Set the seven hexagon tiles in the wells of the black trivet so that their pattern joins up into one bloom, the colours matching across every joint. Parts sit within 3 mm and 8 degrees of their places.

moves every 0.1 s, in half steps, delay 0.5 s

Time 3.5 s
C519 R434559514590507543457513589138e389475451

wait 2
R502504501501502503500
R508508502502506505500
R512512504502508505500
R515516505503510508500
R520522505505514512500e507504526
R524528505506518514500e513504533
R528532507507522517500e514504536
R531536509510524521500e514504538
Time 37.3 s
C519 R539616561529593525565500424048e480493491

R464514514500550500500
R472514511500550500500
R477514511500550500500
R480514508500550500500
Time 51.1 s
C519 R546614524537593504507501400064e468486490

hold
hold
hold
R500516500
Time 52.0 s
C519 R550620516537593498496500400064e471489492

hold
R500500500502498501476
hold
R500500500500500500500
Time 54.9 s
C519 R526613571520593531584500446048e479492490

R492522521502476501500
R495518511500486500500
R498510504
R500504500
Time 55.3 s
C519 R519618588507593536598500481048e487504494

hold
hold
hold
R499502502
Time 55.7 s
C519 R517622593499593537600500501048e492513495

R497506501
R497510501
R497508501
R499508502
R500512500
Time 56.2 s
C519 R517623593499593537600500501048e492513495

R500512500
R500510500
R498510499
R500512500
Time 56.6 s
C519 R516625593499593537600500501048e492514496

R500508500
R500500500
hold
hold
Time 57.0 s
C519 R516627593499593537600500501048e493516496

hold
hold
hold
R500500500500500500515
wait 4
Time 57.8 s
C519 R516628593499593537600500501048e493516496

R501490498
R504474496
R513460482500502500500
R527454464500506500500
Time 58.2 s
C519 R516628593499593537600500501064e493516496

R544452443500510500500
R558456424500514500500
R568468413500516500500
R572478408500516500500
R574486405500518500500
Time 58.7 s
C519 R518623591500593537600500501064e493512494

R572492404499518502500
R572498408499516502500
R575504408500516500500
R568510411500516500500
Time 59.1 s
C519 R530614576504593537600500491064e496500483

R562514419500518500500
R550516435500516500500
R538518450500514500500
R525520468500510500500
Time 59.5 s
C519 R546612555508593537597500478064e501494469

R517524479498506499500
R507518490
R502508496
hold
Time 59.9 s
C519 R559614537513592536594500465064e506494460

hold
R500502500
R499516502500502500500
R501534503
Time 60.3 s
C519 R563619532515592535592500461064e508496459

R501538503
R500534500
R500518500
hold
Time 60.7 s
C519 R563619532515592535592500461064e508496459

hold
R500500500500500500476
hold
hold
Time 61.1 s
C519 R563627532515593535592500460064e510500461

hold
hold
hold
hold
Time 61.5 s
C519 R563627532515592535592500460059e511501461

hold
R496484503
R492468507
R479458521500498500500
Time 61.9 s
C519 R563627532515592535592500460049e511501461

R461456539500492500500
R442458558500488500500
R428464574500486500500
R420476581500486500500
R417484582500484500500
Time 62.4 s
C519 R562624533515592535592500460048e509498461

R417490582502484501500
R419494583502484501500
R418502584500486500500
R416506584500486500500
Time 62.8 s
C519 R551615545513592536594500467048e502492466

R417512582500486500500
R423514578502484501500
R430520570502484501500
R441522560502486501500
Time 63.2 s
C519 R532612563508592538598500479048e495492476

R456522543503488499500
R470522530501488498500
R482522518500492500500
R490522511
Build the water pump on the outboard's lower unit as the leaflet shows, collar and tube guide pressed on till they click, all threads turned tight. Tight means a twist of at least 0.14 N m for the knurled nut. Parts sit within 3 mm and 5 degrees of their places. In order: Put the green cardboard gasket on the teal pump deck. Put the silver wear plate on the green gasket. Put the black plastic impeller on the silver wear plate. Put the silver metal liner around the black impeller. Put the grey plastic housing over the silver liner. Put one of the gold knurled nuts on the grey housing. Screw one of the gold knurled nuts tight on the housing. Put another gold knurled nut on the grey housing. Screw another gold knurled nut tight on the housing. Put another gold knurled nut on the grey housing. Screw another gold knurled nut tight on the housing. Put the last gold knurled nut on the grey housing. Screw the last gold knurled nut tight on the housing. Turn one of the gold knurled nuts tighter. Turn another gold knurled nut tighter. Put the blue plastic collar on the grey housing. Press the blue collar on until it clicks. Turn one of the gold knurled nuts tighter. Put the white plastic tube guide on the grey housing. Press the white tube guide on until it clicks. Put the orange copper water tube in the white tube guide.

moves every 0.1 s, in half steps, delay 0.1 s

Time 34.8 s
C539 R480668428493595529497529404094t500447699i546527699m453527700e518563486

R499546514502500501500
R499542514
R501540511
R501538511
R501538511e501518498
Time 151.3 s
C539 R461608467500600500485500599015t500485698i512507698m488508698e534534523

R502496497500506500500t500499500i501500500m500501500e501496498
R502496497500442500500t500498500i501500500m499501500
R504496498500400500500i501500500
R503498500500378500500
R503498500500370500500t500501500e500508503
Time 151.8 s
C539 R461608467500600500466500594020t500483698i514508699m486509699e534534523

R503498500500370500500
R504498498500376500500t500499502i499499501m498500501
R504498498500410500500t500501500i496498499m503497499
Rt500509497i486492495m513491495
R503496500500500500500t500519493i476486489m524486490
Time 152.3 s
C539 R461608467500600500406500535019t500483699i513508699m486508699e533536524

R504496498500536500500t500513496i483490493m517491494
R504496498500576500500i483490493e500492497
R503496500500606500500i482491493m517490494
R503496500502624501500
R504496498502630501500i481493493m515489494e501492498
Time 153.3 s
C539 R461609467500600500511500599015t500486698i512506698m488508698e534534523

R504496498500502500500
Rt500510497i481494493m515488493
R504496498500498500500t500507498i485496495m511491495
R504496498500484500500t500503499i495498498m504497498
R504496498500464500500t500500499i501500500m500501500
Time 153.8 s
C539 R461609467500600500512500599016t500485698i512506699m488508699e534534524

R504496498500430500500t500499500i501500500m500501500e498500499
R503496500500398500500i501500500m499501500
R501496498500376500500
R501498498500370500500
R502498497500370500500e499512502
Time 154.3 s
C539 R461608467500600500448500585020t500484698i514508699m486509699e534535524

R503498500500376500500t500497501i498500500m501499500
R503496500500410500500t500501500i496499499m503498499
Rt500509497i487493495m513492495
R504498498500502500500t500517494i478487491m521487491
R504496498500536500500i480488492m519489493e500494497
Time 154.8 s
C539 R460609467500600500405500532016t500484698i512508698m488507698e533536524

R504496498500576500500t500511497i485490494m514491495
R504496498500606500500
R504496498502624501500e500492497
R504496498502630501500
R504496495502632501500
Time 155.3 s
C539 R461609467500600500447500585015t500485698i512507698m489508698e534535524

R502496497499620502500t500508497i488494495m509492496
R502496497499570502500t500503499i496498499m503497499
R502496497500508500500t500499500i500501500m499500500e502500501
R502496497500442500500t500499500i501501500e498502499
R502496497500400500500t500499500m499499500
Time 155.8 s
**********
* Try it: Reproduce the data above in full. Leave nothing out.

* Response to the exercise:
Set the seven hexagon tiles in the wells of the black trivet so that their pattern joins up into one bloom, the colours matching across every joint. Parts sit within 3 mm and 8 degrees of their places.

moves every 0.1 s, in half steps, delay 0.5 s

Time 3.5 s
C519 R434559514590507543457513589138e389475451

wait 2
R502504501501502503500
R508508502502506505500
R512512504502508505500
R515516505503510508500
R520522505505514512500e507504526
R524528505506518514500e513504533
R528532507507522517500e514504536
R531536509510524521500e514504538
Time 37.3 s
C519 R539616561529593525565500424048e480493491

R464514514500550500500
R472514511500550500500
R477514511500550500500
R480514508500550500500
Time 51.1 s
C519 R546614524537593504507501400064e468486490

hold
hold
hold
R500516500
Time 52.0 s
C519 R550620516537593498496500400064e471489492

hold
R500500500502498501476
hold
R500500500500500500500
Time 54.9 s
C519 R526613571520593531584500446048e479492490

R492522521502476501500
R495518511500486500500
R498510504
R500504500
Time 55.3 s
C519 R519618588507593536598500481048e487504494

hold
hold
hold
R499502502
Time 55.7 s
C519 R517622593499593537600500501048e492513495

R497506501
R497510501
R497508501
R499508502
R500512500
Time 56.2 s
C519 R517623593499593537600500501048e492513495

R500512500
R500510500
R498510499
R500512500
Time 56.6 s
C519 R516625593499593537600500501048e492514496

R500508500
R500500500
hold
hold
Time 57.0 s
C519 R516627593499593537600500501048e493516496

hold
hold
hold
R500500500500500500515
wait 4
Time 57.8 s
C519 R516628593499593537600500501048e493516496

R501490498
R504474496
R513460482500502500500
R527454464500506500500
Time 58.2 s
C519 R516628593499593537600500501064e493516496

R544452443500510500500
R558456424500514500500
R568468413500516500500
R572478408500516500500
R574486405500518500500
Time 58.7 s
C519 R518623591500593537600500501064e493512494

R572492404499518502500
R572498408499516502500
R575504408500516500500
R568510411500516500500
Time 59.1 s
C519 R530614576504593537600500491064e496500483

R562514419500518500500
R550516435500516500500
R538518450500514500500
R525520468500510500500
Time 59.5 s
C519 R546612555508593537597500478064e501494469

R517524479498506499500
R507518490
R502508496
hold
Time 59.9 s
C519 R559614537513592536594500465064e506494460

hold
R500502500
R499516502500502500500
R501534503
Time 60.3 s
C519 R563619532515592535592500461064e508496459

R501538503
R500534500
R500518500
hold
Time 60.7 s
C519 R563619532515592535592500461064e508496459

hold
R500500500500500500476
hold
hold
Time 61.1 s
C519 R563627532515593535592500460064e510500461

hold
hold
hold
hold
Time 61.5 s
C519 R563627532515592535592500460059e511501461

hold
R496484503
R492468507
R479458521500498500500
Time 61.9 s
C519 R563627532515592535592500460049e511501461

R461456539500492500500
R442458558500488500500
R428464574500486500500
R420476581500486500500
R417484582500484500500
Time 62.4 s
C519 R562624533515592535592500460048e509498461

R417490582502484501500
R419494583502484501500
R418502584500486500500
R416506584500486500500
Time 62.8 s
C519 R551615545513592536594500467048e502492466

R417512582500486500500
R423514578502484501500
R430520570502484501500
R441522560502486501500
Time 63.2 s
C519 R532612563508592538598500479048e495492476

R456522543503488499500
R470522530501488498500
R482522518500492500500
R490522511
Build the water pump on the outboard's lower unit as the leaflet shows, collar and tube guide pressed on till they click, all threads turned tight. Tight means a twist of at least 0.14 N m for the knurled nut. Parts sit within 3 mm and 5 degrees of their places. In order: Put the green cardboard gasket on the teal pump deck. Put the silver wear plate on the green gasket. Put the black plastic impeller on the silver wear plate. Put the silver metal liner around the black impeller. Put the grey plastic housing over the silver liner. Put one of the gold knurled nuts on the grey housing. Screw one of the gold knurled nuts tight on the housing. Put another gold knurled nut on the grey housing. Screw another gold knurled nut tight on the housing. Put another gold knurled nut on the grey housing. Screw another gold knurled nut tight on the housing. Put the last gold knurled nut on the grey housing. Screw the last gold knurled nut tight on the housing. Turn one of the gold knurled nuts tighter. Turn another gold knurled nut tighter. Put the blue plastic collar on the grey housing. Press the blue collar on until it clicks. Turn one of the gold knurled nuts tighter. Put the white plastic tube guide on the grey housing. Press the white tube guide on until it clicks. Put the orange copper water tube in the white tube guide.

moves every 0.1 s, in half steps, delay 0.1 s

Time 34.8 s
C539 R480668428493595529497529404094t500447699i546527699m453527700e518563486

R499546514502500501500
R499542514
R501540511
R501538511
R501538511e501518498
Time 151.3 s
C539 R461608467500600500485500599015t500485698i512507698m488508698e534534523

R502496497500506500500t500499500i501500500m500501500e501496498
R502496497500442500500t500498500i501500500m499501500
R504496498500400500500i501500500
R503498500500378500500
R503498500500370500500t500501500e500508503
Time 151.8 s
C539 R461608467500600500466500594020t500483698i514508699m486509699e534534523

R503498500500370500500
R504498498500376500500t500499502i499499501m498500501
R504498498500410500500t500501500i496498499m503497499
Rt500509497i486492495m513491495
R503496500500500500500t500519493i476486489m524486490
Time 152.3 s
C539 R461608467500600500406500535019t500483699i513508699m486508699e533536524

R504496498500536500500t500513496i483490493m517491494
R504496498500576500500i483490493e500492497
R503496500500606500500i482491493m517490494
R503496500502624501500
R504496498502630501500i481493493m515489494e501492498
Time 153.3 s
C539 R461609467500600500511500599015t500486698i512506698m488508698e534534523

R504496498500502500500
Rt500510497i481494493m515488493
R504496498500498500500t500507498i485496495m511491495
R504496498500484500500t500503499i495498498m504497498
R504496498500464500500t500500499i501500500m500501500
Time 153.8 s
C539 R461609467500600500512500599016t500485698i512506699m488508699e534534524

R504496498500430500500t500499500i501500500m500501500e498500499
R503496500500398500500i501500500m499501500
R501496498500376500500
R501498498500370500500
R502498497500370500500e499512502
Time 154.3 s
C539 R461608467500600500448500585020t500484698i514508699m486509699e534535524

R503498500500376500500t500497501i498500500m501499500
R503496500500410500500t500501500i496499499m503498499
Rt500509497i487493495m513492495
R504498498500502500500t500517494i478487491m521487491
R504496498500536500500i480488492m519489493e500494497
Time 154.8 s
C539 R460609467500600500405500532016t500484698i512508698m488507698e533536524

R504496498500576500500t500511497i485490494m514491495
R504496498500606500500
R504496498502624501500e500492497
R504496498502630501500
R504496495502632501500
Time 155.3 s
C539 R461609467500600500447500585015t500485698i512507698m489508698e534535524

R502496497499620502500t500508497i488494495m509492496
R502496497499570502500t500503499i496498499m503497499
R502496497500508500500t500499500i500501500m499500500e502500501
R502496497500442500500t500499500i501501500e498502499
R502496497500400500500t500499500m499499500
Time 155.8 s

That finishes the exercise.